The phrase has become such a cliché in Hollywood, that I hesitated using it as a title in today’s post. Yet, I can think of no better expression of the way Hollywood works, or the unique skill-set required of fledgling screenwriters. Thomas Edison once said that genius is one-percent inspiration and ninety-nine percent perspiration, and it’s a quote that has inspired much retrofitting to the film industry by film-folks and critics alike. If I was to have swing at it, my equation for screenwriting success would be as follows:
5% inspiration - 30% perspiration – 5% dumb, fall-on-your-face luck – 60% patience
It’s the sad truth, but you can only work so hard in this town—you can only push that boulder so far up the hill—before you reach a point where you realize THAT ALL YOU CAN DO IS WAIT.

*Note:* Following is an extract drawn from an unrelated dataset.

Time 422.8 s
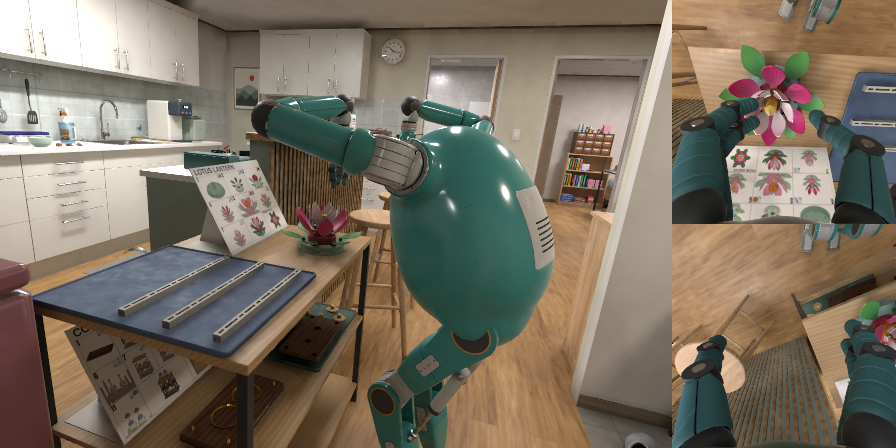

It sucks—trust me. You spend months or years drafting a script, only to get it to a big producer, and wait many-more months for it to be read and passed on to all necessary parties. Then, hallelujah, you get a big YES—and wait many more months for contracts to be passed back and forth and finalized. Then you wait MONTHS for notes on your rewrites, MONTHS for agents and actors to consider the project, and MONTHS more still before your project has an official, money-in-the-bank budget.
And that’s the best-case scenario. Most projects are derailed well before they ever go to production, and the derailing process can be the slowest, most nerve-wracking waiting around a writer has to endure.
And yet, that’s how the business works. There is no such thing as success in this industry without quality time spent sitting on your haunches, waiting around for other people to do their jobs. YEARS go by with little perceptible forward movement—and yet, you may still be on a very-real trajectory toward eventual blow-out success. For a naturally impatient, get-it-done type of person like myself, this waiting game can be crushing. And yet, we must all find ways to endure the long waits if we are to one day reap the rewards of all our hard work.
The flip side to this expression is the HURRY UP part. When you’re starting out in the film industry, everyone else may drop you to the bottom of their priority lists, but when they want something from YOU, they want it done NOW.
And that’s okay! That’s the fun part… The part where you actually get to show your muster and your talent. There’s nothing I like more than a deadline. After so much waiting around, and thousands of clicks on your email URL just to find another low-cost vacation offer from Cheaptickets, what a relief to check your inbox and discover that THEY are waiting for YOU. It can be annoying when months of silence becomes an immediate command to GET IT DONE, but writers need to brush any resentment aside and realize that YOU FINALLY GET TO WORK. This is the part of the process you WANT to do—remember?
Every screenwriter deals with the waiting game in his or her own way. The most successful strategy, I think, is to START A NEW PROJECT. I never have less than five projects going at once—and if one, or two, or three of them is stalled at a production company, well HELLO projects three & four! I’m certainly not the first to say it, but the MORE IRONS YOU HAVE IN THE FIRE, the better off you will be. And god forbid projects 1-3 come back REJECTED, but you’ll never need to feel like you’re back to square-one with nothing to show for your work—if project 4 & 5 are already half-written, shift your focus there, and keep on charging!
Also, don’t underestimate hobbies. I spend a lot of time in this weblog talking about how best to keep oneself planted in front of a computer and WRITING, but there is certainly a lot to be said for tearing yourself AWAY from your laptop and living a little! You can’t write dialogue without a firm grasp of human-interaction, and your projects will only be improved by new knowledge of the world. So take up a sport, join a book group, start a BLOG—and stop worrying! They’ll get to your script just as soon as they finish up the next four installments of Batman, and return from their spontaneous month-long trip to Costa Rica… And when they call, they’ll want that next rewrite RIGHT NOW.